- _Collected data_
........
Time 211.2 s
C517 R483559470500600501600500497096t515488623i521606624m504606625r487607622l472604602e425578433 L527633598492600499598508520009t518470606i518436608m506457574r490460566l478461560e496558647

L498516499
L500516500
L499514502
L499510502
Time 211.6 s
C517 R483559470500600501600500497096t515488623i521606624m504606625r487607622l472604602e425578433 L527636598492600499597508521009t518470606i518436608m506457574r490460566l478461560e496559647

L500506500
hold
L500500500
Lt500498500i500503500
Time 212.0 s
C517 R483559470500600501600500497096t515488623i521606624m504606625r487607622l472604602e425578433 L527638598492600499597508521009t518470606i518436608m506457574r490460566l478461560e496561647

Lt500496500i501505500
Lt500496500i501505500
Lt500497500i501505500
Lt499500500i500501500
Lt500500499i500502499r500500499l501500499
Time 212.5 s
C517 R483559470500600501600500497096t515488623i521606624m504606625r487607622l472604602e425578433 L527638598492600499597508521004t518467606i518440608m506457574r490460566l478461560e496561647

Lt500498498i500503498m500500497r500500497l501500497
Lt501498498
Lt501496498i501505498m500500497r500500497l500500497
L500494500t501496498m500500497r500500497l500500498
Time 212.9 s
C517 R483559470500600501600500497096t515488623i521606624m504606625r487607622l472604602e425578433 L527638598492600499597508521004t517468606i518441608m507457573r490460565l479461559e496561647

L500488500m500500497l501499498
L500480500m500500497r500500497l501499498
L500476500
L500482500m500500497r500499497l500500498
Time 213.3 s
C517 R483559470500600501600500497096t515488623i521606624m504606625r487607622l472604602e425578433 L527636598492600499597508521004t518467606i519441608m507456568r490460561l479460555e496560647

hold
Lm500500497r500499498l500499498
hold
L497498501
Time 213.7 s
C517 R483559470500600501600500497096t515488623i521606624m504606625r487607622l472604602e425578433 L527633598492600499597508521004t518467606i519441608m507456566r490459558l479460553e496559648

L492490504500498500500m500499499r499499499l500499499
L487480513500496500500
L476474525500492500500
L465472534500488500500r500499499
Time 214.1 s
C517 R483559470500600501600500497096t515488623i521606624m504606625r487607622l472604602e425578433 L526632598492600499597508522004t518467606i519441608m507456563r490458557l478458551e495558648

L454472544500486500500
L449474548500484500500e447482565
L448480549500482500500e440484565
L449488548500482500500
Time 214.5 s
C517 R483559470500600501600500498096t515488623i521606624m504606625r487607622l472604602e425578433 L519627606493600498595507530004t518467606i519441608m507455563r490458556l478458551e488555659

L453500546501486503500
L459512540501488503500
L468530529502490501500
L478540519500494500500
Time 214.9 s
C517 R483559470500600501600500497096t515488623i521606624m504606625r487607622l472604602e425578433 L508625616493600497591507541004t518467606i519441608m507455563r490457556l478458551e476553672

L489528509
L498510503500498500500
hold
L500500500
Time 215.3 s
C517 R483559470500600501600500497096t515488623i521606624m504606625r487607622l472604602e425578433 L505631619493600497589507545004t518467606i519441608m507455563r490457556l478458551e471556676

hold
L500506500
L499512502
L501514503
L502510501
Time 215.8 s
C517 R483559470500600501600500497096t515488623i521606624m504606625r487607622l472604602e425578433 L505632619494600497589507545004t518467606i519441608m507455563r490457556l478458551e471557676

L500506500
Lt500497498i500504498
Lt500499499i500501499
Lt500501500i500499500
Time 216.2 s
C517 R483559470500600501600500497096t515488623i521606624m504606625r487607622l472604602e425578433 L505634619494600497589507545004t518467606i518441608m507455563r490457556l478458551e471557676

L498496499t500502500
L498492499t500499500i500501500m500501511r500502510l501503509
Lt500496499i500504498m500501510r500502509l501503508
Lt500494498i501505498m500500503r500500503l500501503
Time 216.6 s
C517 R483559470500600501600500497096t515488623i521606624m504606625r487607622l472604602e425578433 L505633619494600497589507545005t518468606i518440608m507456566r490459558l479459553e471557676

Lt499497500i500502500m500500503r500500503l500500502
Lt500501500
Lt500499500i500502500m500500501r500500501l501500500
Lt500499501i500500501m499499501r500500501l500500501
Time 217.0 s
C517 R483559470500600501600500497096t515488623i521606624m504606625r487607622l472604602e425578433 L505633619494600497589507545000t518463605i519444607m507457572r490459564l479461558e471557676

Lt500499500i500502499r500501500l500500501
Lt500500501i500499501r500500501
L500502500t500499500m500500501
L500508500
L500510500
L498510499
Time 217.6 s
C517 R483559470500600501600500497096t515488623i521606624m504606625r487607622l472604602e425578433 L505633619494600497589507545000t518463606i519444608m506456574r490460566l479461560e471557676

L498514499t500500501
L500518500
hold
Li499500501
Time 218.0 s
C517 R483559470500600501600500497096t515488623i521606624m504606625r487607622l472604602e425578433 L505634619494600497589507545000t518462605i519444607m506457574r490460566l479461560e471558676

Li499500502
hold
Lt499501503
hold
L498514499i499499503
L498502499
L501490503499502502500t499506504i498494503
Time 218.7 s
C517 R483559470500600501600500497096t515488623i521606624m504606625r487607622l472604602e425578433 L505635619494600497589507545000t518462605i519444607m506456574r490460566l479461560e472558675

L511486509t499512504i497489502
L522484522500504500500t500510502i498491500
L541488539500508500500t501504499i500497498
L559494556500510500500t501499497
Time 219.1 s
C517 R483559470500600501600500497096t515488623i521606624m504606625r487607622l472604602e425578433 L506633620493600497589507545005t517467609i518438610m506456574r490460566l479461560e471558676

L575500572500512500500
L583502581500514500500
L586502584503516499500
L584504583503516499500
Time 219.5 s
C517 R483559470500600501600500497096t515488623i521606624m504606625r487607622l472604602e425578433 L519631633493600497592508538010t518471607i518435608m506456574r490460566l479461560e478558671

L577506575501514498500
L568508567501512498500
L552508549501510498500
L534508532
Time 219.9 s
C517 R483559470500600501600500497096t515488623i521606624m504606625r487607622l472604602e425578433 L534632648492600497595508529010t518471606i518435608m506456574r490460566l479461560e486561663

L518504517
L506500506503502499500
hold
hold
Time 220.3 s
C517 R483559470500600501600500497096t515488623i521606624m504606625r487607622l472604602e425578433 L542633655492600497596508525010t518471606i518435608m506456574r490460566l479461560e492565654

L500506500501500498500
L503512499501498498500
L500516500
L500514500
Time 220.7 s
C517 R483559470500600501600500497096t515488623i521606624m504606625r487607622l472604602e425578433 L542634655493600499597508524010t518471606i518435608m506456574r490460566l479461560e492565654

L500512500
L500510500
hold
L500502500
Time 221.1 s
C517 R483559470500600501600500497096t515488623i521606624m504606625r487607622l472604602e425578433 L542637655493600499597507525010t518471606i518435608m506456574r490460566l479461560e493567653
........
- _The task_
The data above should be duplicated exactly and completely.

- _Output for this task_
Time 211.2 s
C517 R483559470500600501600500497096t515488623i521606624m504606625r487607622l472604602e425578433 L527633598492600499598508520009t518470606i518436608m506457574r490460566l478461560e496558647

L498516499
L500516500
L499514502
L499510502
Time 211.6 s
C517 R483559470500600501600500497096t515488623i521606624m504606625r487607622l472604602e425578433 L527636598492600499597508521009t518470606i518436608m506457574r490460566l478461560e496559647

L500506500
hold
L500500500
Lt500498500i500503500
Time 212.0 s
C517 R483559470500600501600500497096t515488623i521606624m504606625r487607622l472604602e425578433 L527638598492600499597508521009t518470606i518436608m506457574r490460566l478461560e496561647

Lt500496500i501505500
Lt500496500i501505500
Lt500497500i501505500
Lt499500500i500501500
Lt500500499i500502499r500500499l501500499
Time 212.5 s
C517 R483559470500600501600500497096t515488623i521606624m504606625r487607622l472604602e425578433 L527638598492600499597508521004t518467606i518440608m506457574r490460566l478461560e496561647

Lt500498498i500503498m500500497r500500497l501500497
Lt501498498
Lt501496498i501505498m500500497r500500497l500500497
L500494500t501496498m500500497r500500497l500500498
Time 212.9 s
C517 R483559470500600501600500497096t515488623i521606624m504606625r487607622l472604602e425578433 L527638598492600499597508521004t517468606i518441608m507457573r490460565l479461559e496561647

L500488500m500500497l501499498
L500480500m500500497r500500497l501499498
L500476500
L500482500m500500497r500499497l500500498
Time 213.3 s
C517 R483559470500600501600500497096t515488623i521606624m504606625r487607622l472604602e425578433 L527636598492600499597508521004t518467606i519441608m507456568r490460561l479460555e496560647

hold
Lm500500497r500499498l500499498
hold
L497498501
Time 213.7 s
C517 R483559470500600501600500497096t515488623i521606624m504606625r487607622l472604602e425578433 L527633598492600499597508521004t518467606i519441608m507456566r490459558l479460553e496559648

L492490504500498500500m500499499r499499499l500499499
L487480513500496500500
L476474525500492500500
L465472534500488500500r500499499
Time 214.1 s
C517 R483559470500600501600500497096t515488623i521606624m504606625r487607622l472604602e425578433 L526632598492600499597508522004t518467606i519441608m507456563r490458557l478458551e495558648

L454472544500486500500
L449474548500484500500e447482565
L448480549500482500500e440484565
L449488548500482500500
Time 214.5 s
C517 R483559470500600501600500498096t515488623i521606624m504606625r487607622l472604602e425578433 L519627606493600498595507530004t518467606i519441608m507455563r490458556l478458551e488555659

L453500546501486503500
L459512540501488503500
L468530529502490501500
L478540519500494500500
Time 214.9 s
C517 R483559470500600501600500497096t515488623i521606624m504606625r487607622l472604602e425578433 L508625616493600497591507541004t518467606i519441608m507455563r490457556l478458551e476553672

L489528509
L498510503500498500500
hold
L500500500
Time 215.3 s
C517 R483559470500600501600500497096t515488623i521606624m504606625r487607622l472604602e425578433 L505631619493600497589507545004t518467606i519441608m507455563r490457556l478458551e471556676

hold
L500506500
L499512502
L501514503
L502510501
Time 215.8 s
C517 R483559470500600501600500497096t515488623i521606624m504606625r487607622l472604602e425578433 L505632619494600497589507545004t518467606i519441608m507455563r490457556l478458551e471557676

L500506500
Lt500497498i500504498
Lt500499499i500501499
Lt500501500i500499500
Time 216.2 s
C517 R483559470500600501600500497096t515488623i521606624m504606625r487607622l472604602e425578433 L505634619494600497589507545004t518467606i518441608m507455563r490457556l478458551e471557676

L498496499t500502500
L498492499t500499500i500501500m500501511r500502510l501503509
Lt500496499i500504498m500501510r500502509l501503508
Lt500494498i501505498m500500503r500500503l500501503
Time 216.6 s
C517 R483559470500600501600500497096t515488623i521606624m504606625r487607622l472604602e425578433 L505633619494600497589507545005t518468606i518440608m507456566r490459558l479459553e471557676

Lt499497500i500502500m500500503r500500503l500500502
Lt500501500
Lt500499500i500502500m500500501r500500501l501500500
Lt500499501i500500501m499499501r500500501l500500501
Time 217.0 s
C517 R483559470500600501600500497096t515488623i521606624m504606625r487607622l472604602e425578433 L505633619494600497589507545000t518463605i519444607m507457572r490459564l479461558e471557676

Lt500499500i500502499r500501500l500500501
Lt500500501i500499501r500500501
L500502500t500499500m500500501
L500508500
L500510500
L498510499
Time 217.6 s
C517 R483559470500600501600500497096t515488623i521606624m504606625r487607622l472604602e425578433 L505633619494600497589507545000t518463606i519444608m506456574r490460566l479461560e471557676

L498514499t500500501
L500518500
hold
Li499500501
Time 218.0 s
C517 R483559470500600501600500497096t515488623i521606624m504606625r487607622l472604602e425578433 L505634619494600497589507545000t518462605i519444607m506457574r490460566l479461560e471558676

Li499500502
hold
Lt499501503
hold
L498514499i499499503
L498502499
L501490503499502502500t499506504i498494503
Time 218.7 s
C517 R483559470500600501600500497096t515488623i521606624m504606625r487607622l472604602e425578433 L505635619494600497589507545000t518462605i519444607m506456574r490460566l479461560e472558675

L511486509t499512504i497489502
L522484522500504500500t500510502i498491500
L541488539500508500500t501504499i500497498
L559494556500510500500t501499497
Time 219.1 s
C517 R483559470500600501600500497096t515488623i521606624m504606625r487607622l472604602e425578433 L506633620493600497589507545005t517467609i518438610m506456574r490460566l479461560e471558676

L575500572500512500500
L583502581500514500500
L586502584503516499500
L584504583503516499500
Time 219.5 s
C517 R483559470500600501600500497096t515488623i521606624m504606625r487607622l472604602e425578433 L519631633493600497592508538010t518471607i518435608m506456574r490460566l479461560e478558671

L577506575501514498500
L568508567501512498500
L552508549501510498500
L534508532
Time 219.9 s
C517 R483559470500600501600500497096t515488623i521606624m504606625r487607622l472604602e425578433 L534632648492600497595508529010t518471606i518435608m506456574r490460566l479461560e486561663

L518504517
L506500506503502499500
hold
hold
Time 220.3 s
C517 R483559470500600501600500497096t515488623i521606624m504606625r487607622l472604602e425578433 L542633655492600497596508525010t518471606i518435608m506456574r490460566l479461560e492565654

L500506500501500498500
L503512499501498498500
L500516500
L500514500
Time 220.7 s
C517 R483559470500600501600500497096t515488623i521606624m504606625r487607622l472604602e425578433 L542634655493600499597508524010t518471606i518435608m506456574r490460566l479461560e492565654

L500512500
L500510500
hold
L500502500
Time 221.1 s
C517 R483559470500600501600500497096t515488623i521606624m504606625r487607622l472604602e425578433 L542637655493600499597507525010t518471606i518435608m506456574r490460566l479461560e493567653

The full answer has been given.